Now that the election is (technically) over, I think it’s time for a mental reset, don’t you?
2020 has been the tornado that landed us all in Oz. I don’t think there’s been a more chaotic year in modern history, which included a global pandemic, riots, and one of the most important elections in the world- all within an 8 month time-frame. It’s no wonder we’re a bit frazzled.
So many have suffered on so many different levels- physically, mentally, emotionally, financially, and personally. Our businesses and jobs have suffered. Our relationships have suffered. Our kids have suffered. Heck, even our pets have suffered.
I think we’ve all had the “after the election” mentality. Things will go back to ‘normal’ after the election. Or we’ll see what happens after the election.
And, now that 2020 is coming to a close (thank God!), what do we do with ourselves? How do we pick up the pieces from the rubble in which we now sit that once resembled our lives.
I am going to offer some advice from Mental Health America. I think what we’ve suffered through this year is nothing short of a form of PTSD- not that I would ever diminish the seriousness of what a combat veteran goes through, by all means. It can’t even compare, but on a slightly lesser scale, here are some things that can help us get back to “normal” when things return to “normal” (praying to God they do!):
- The reunion is a major event. …Maybe even bigger than the separation. With so many still on lock down and quarantined for health reasons, physically reuniting with friends and family can cause more stress in people’s lives than seclusion. That’s not to say that people aren’t happy to actually hug their friends and family members and spend time with them in person. They’re usually ecstatic. The stress comes from the changes that have taken place and concern for what life will now be like that it’s all over.
- Spend time with friends and family. For months, those closest to us have been living in fear and isolation. The only way we’ve connected with those we love is via Zoom, phone calls or social media. Make a special effort to spend time with them in person if you can.

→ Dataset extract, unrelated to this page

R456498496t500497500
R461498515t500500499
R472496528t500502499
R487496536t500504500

- View stress as normal. Returning to your everyday life is a major change, and change always creates stress. If accepted and handled constructively, stress can be turned into a source of excitement and enthusiasm about new beginnings, be it in business, relationships, health and fitness, or spiritually.

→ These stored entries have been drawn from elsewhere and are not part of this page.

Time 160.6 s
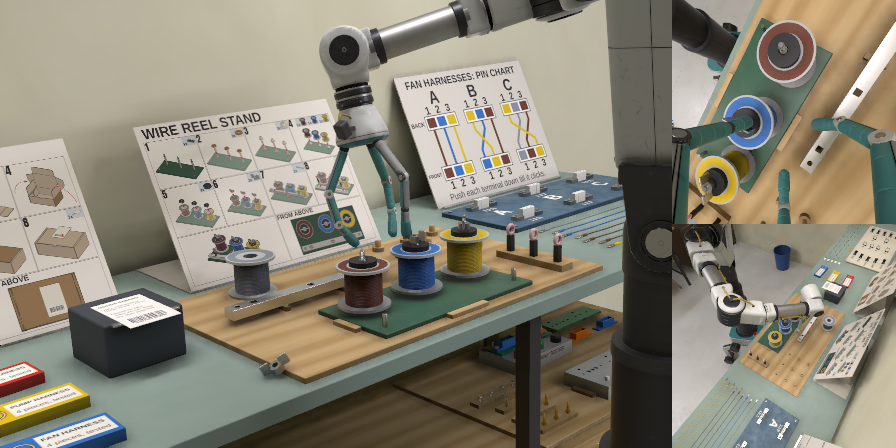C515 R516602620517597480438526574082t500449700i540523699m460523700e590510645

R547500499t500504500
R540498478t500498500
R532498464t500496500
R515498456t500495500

- Go slowly. Take time to ease back into your routine. Make a list of those things that must be done. Trying to do too much too soon will only add to your stress level. Consider putting off major decisions until you’ve had plenty of time to readjust to life without a mask or quarantine.
- Communicate with others. Talking with others about your experiences and what you’ve been feeling can help relieve stress. It’s not a sign of weakness. Talk with a trusted relative, friend, faith leader, therapist, or life coach. We all need a compassionate ear and perspective to help guide us out of the turbulence.
- Practice self-care. So many have turned to exercise during this time, which is awesome. However, if you’ve had to remain in quarantine, getting the right amount of exercise has likely been challenging. Practice self-care by getting out in nature, meditating, journaling, turning off the electronics; staying away from the news and social media for a few days. Take a long, hot bath. Read a book. Be kind to yourself.
- Start the rebuilding process together. Do it as a family - even if you’ve had your political differences and unfriended someone really close to you on Facebook. Make the decision that this time will serve to make you and your family even stronger. Get involved in positive activities that encourage togetherness, compassion, and understanding.
- Expect something of a letdown. Now that you’re no longer running on pure adrenaline from the fear and uncertainty, things will begin to settle down. Now what? It’s kind of like you’ve spent all of this time planning a huge wedding, and now that it’s over, there’s a huge letdown. You might feel a bit gloomy. The heightened stress response in your brain starts to subside, so you feel a bit of a void. Enjoy it, my friend. You’ve been through a lot. It’s time to accept that part of the process and actually enjoy the calm.
I truly hope that the clouds will clear, and we can all come out in the sunlight and resume our lives from before the pandemic. Sure, there will be some things that will never go back to the way they were. Those are part of the “new normal”, but life does go on. We will go on. I just hope we call can do so with love, kindness and compassion towards ourselves and others.